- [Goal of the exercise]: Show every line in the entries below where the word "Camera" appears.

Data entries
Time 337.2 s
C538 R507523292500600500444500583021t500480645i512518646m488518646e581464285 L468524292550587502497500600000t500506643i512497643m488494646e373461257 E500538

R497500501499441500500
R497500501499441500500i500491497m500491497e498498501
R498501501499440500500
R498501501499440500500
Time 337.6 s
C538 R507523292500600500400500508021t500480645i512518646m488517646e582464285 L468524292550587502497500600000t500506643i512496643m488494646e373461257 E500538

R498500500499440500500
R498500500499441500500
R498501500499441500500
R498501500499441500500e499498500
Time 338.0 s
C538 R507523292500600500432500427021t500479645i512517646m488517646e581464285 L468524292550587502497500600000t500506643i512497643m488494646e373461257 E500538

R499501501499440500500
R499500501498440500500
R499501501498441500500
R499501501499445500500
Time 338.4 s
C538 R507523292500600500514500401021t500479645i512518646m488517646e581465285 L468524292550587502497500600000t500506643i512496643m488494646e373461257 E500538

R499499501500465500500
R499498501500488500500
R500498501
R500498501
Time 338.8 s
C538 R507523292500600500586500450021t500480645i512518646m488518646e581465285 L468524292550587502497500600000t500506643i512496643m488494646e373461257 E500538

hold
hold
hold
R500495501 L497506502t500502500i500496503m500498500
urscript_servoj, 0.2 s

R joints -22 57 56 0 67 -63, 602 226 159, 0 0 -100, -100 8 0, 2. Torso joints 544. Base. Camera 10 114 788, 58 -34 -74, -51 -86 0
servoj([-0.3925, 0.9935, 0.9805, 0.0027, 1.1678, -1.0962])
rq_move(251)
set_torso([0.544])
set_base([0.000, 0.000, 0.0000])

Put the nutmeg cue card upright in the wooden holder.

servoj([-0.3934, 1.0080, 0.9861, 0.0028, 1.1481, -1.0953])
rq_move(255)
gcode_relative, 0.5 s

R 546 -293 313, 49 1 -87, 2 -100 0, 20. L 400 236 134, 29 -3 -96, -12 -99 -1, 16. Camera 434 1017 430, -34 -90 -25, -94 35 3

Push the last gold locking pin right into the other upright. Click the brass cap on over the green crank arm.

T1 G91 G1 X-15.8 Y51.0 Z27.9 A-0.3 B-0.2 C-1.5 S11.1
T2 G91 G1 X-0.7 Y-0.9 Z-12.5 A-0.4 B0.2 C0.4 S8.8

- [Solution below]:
R joints -22 57 56 0 67 -63, 602 226 159, 0 0 -100, -100 8 0, 2. Torso joints 544. Base. Camera 10 114 788, 58 -34 -74, -51 -86 0
R 546 -293 313, 49 1 -87, 2 -100 0, 20. L 400 236 134, 29 -3 -96, -12 -99 -1, 16. Camera 434 1017 430, -34 -90 -25, -94 35 3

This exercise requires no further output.